Élisabeth Borne devait même dévoiler dans les prochains jours un point d'étape des priorités de la vie quotidienne fixées par le président. Autant dire que la situation actuelle remet en cause le tempo souhaité par l'Élysée.

"Bien sûr que ce genre d'événement vient toujours troubler d'autres dossiers en cours. Et on sait que l'été est toujours un moment compliqué dans les banlieues comme l'est souvent le printemps dans les universités", juge le patron des sénateurs macronistes François Patriat.

"Notre pays vit des choses très difficiles. En ce moment, on est sur une base qui n'est vraiment pas apaisée, il fait chaud, les lycées et les collèges sont fermés", s'inquiète également la députée Cécile Rilhac, apparentée Renaissance.

"Aucun signe avant-coureur"

Le ton a indubitablement changé dans les rangs de la majorité présidentielle. Avant l'annonce de la réforme des retraites et face à une inflation galopante, pas grand-monde ne croyait à une explosion de violence proche de celles des gilets jaunes que certains avaient tenté de relancer en janvier dernier.

La macronie craignait plutôt la création de collectifs à l'image de ceux des contrôleurs SNCF ou des médecins généralistes qui ont mis sous pression l'exécutif.
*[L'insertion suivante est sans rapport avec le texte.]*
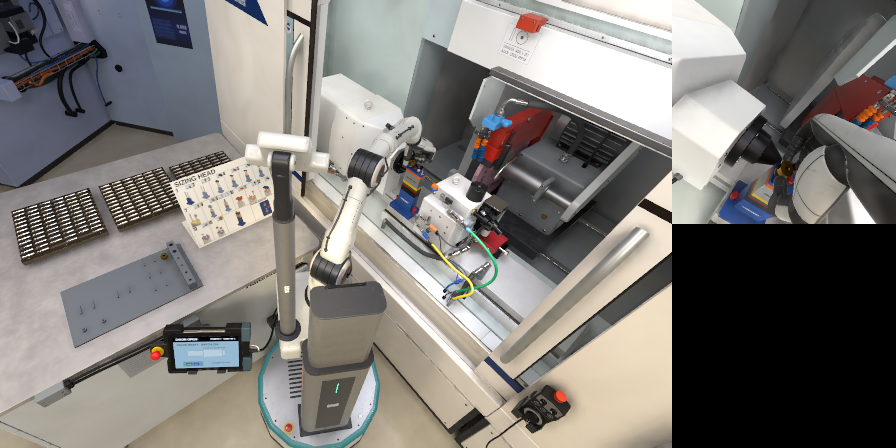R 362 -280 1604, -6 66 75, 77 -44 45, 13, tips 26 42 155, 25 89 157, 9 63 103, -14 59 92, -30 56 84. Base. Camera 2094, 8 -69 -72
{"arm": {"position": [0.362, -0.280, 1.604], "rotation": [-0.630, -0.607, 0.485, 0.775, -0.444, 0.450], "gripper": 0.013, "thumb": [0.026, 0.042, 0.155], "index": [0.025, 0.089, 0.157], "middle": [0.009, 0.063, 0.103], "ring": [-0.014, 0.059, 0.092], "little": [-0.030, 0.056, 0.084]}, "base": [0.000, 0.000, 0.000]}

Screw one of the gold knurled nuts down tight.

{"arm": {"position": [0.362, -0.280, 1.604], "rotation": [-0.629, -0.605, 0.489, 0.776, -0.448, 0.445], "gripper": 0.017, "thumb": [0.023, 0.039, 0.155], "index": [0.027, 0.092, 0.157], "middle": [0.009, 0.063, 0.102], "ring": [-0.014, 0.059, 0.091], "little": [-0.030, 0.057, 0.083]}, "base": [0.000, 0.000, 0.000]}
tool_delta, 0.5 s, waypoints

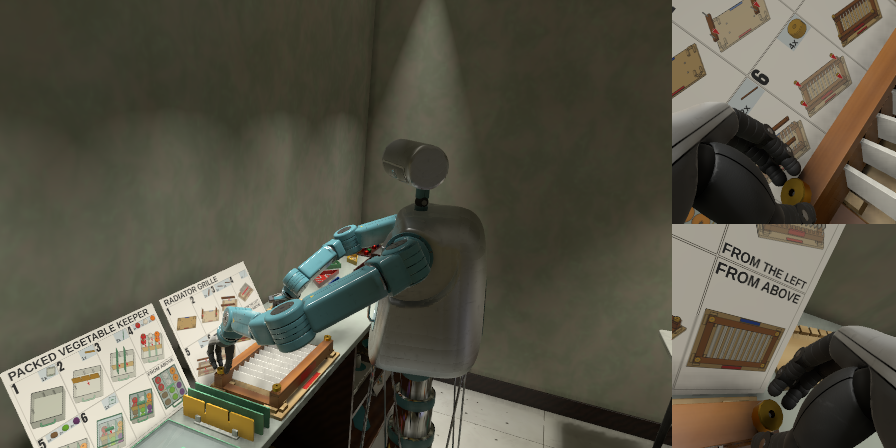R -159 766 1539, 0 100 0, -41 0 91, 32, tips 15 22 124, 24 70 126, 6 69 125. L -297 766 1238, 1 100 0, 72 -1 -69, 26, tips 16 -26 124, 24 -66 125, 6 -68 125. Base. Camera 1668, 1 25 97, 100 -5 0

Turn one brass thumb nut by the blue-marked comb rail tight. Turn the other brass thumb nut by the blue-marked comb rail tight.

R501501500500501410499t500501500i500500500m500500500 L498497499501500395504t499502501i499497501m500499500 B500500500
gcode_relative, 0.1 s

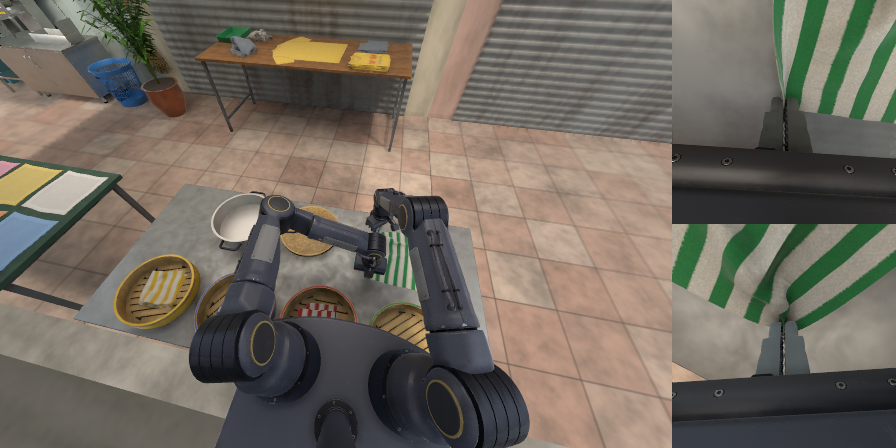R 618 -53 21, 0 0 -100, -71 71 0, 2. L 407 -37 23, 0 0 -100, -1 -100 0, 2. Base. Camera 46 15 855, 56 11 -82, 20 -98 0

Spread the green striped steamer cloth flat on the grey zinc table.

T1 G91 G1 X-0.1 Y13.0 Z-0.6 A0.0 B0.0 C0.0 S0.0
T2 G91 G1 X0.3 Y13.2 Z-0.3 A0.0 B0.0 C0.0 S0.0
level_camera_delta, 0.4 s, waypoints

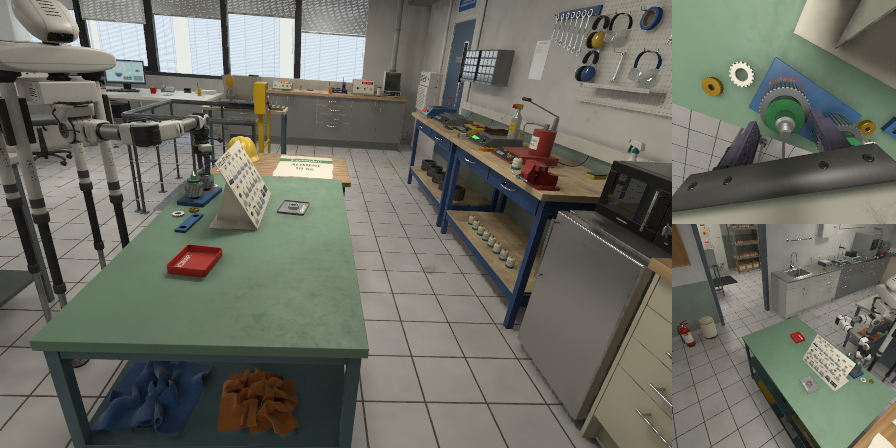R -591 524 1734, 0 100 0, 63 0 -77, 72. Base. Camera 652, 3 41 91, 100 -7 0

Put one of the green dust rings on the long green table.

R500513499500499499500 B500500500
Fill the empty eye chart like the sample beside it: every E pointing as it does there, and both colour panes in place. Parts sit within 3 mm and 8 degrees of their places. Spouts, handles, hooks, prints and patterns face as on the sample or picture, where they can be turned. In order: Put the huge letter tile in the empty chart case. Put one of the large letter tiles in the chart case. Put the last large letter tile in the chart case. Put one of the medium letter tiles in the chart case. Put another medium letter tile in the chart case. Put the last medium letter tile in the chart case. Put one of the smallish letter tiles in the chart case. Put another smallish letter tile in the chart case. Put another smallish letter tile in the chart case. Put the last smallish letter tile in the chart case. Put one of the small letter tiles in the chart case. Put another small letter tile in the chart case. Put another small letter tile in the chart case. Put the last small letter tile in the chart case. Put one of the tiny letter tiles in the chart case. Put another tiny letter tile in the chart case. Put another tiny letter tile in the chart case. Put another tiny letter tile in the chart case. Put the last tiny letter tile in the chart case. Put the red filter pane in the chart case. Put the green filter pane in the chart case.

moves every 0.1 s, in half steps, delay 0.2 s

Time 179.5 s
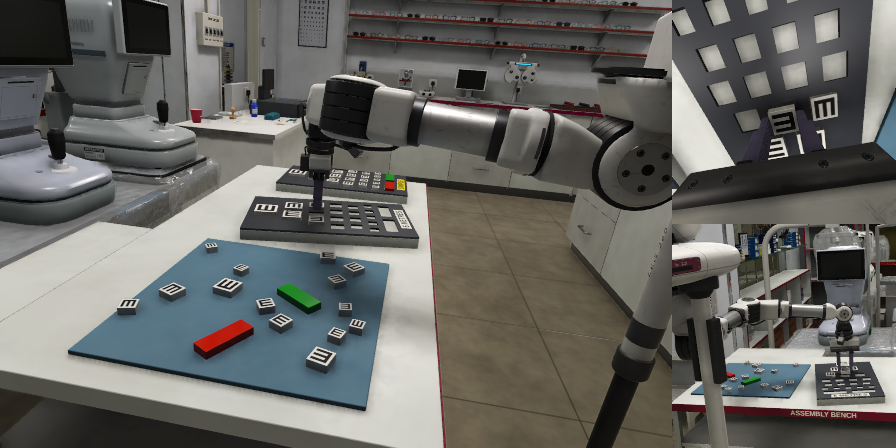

Finalement, les mobilisations contre le recul de l'âge de départ à la retraite, presque une quinzaine en 5 mois, n'ont pas guère débouché sur des échauffourées.

"On n'avait aucun signe avant-coureur de la situation qui a eu lieu ce mercredi soir. Le maire de Mons-en-Barœul explique n'avoir rien vu venir", confirme la députée macroniste Violette Spillebout, voisine de cette ville où la mairie et la salle des fêtes ont été incendiées.

Pour tenter de couper court à une situation explosive, Gérald Darmanin a annoncé que 40.000 policiers seront déployés ce jeudi soir dans l'Hexagone. 2000 policiers et gendarmes étaient présents ce mercredi soir. Emmanuel Macron de son côté a appelé à la fois "au recueillement et à la justice" tout en exigeant le retour au "calme" à l'issue d'une réunion de crise interministérielle.